Expected revenue from VAT estimated to N207.9 contributing about 5 per cent to total expected revenue is lower by about 14 per cent from the value projected in 2017 which was N242bn. Average budgeted expected revenue from 2015-2017 is N204.23bn while the average actual revenue recovered from VAT from 2015 to the third quarter of 2017 is N102.67bn.
Budgeted revenue from custom and excise duties from 2018 is estimated to be N324.9bn, a 16.9 per cent increases from the figure projected in 2017 which was N278bn. The calculated average amount budgeted from 2015 to 2017 is N309.4 while the actual realised between the period up to the third quarter of 2017 is N222.5.
According to Olufemi Awoyemi, CEO, pro share “With Nigeria customs declaring N1trn in 2017, being the fact the country was in recession in the first quarter of 2017. It is possible they can earn the same in 2018 as the country is currently out of recession.”

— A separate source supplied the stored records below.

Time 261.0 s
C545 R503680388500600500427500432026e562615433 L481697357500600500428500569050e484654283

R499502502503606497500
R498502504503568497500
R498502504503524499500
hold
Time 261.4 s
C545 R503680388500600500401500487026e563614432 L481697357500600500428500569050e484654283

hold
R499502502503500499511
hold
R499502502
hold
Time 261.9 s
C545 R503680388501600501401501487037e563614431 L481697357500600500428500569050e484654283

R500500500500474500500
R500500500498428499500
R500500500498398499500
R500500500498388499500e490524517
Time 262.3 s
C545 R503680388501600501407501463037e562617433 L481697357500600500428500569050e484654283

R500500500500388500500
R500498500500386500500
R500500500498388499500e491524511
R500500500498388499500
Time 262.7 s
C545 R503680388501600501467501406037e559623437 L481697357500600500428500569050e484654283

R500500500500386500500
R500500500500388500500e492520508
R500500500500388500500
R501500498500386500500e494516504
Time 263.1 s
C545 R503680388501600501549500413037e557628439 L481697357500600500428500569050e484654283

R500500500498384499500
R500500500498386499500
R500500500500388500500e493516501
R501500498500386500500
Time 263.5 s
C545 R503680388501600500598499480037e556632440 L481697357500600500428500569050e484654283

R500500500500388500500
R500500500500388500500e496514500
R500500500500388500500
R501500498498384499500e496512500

The FGN also plans to restructure its holdings in oil joint ventures to raise N710bn, by selling down some of its stake in them and move them incorporated joint ventures to incorporated companies with a separate governance framework, separate board of directors and separate management structure representing the interest of each shareholder.
Other expected revenue as stated in the proposed 2018 budget, will be from FGN Share of Tax Amnesty Income of N87.8bn, and various recoveries of N512bn, other sundry incomes of N678.4bn.

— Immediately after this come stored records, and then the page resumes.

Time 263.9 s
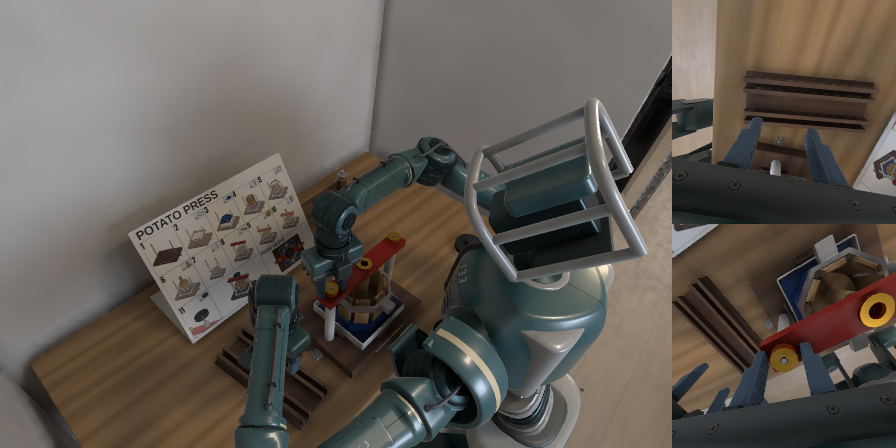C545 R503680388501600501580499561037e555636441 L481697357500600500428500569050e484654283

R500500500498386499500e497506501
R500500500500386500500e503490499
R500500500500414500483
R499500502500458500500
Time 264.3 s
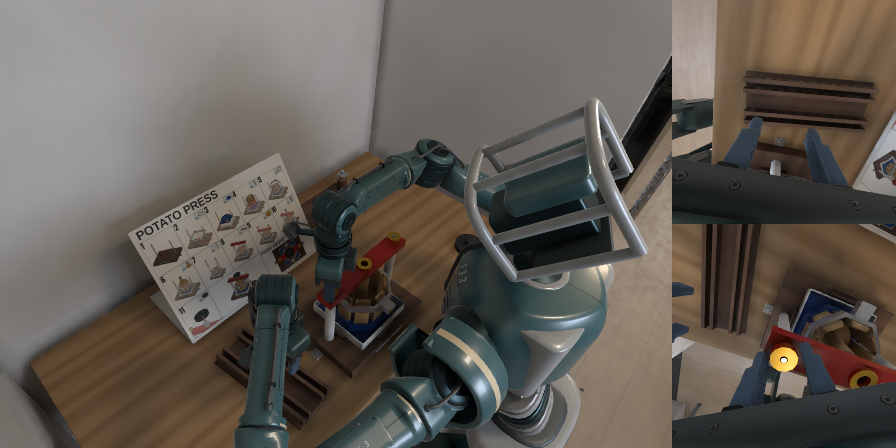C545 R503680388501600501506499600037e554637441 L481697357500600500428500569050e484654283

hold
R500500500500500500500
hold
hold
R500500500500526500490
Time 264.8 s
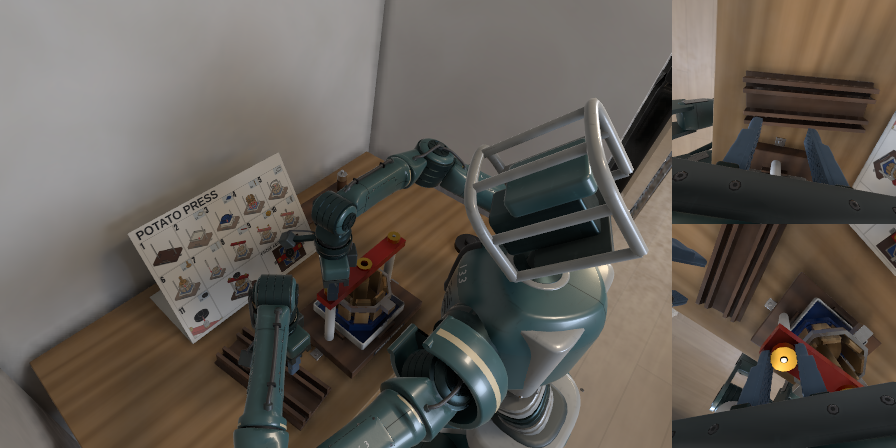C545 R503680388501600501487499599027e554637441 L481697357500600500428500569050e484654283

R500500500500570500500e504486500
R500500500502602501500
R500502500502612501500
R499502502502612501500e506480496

Some analyst, however, believe that 2018 will turn out much better than the periods discussed because the economy is slowly expanding after exiting recession and it is expected that by next year all aspect of the economy will feel the impact.
Ashiru concluded, “it is expected that the macroeconomy of the country will improve and the government will likely be able to recoup a larger part of its expected revenue in the year.”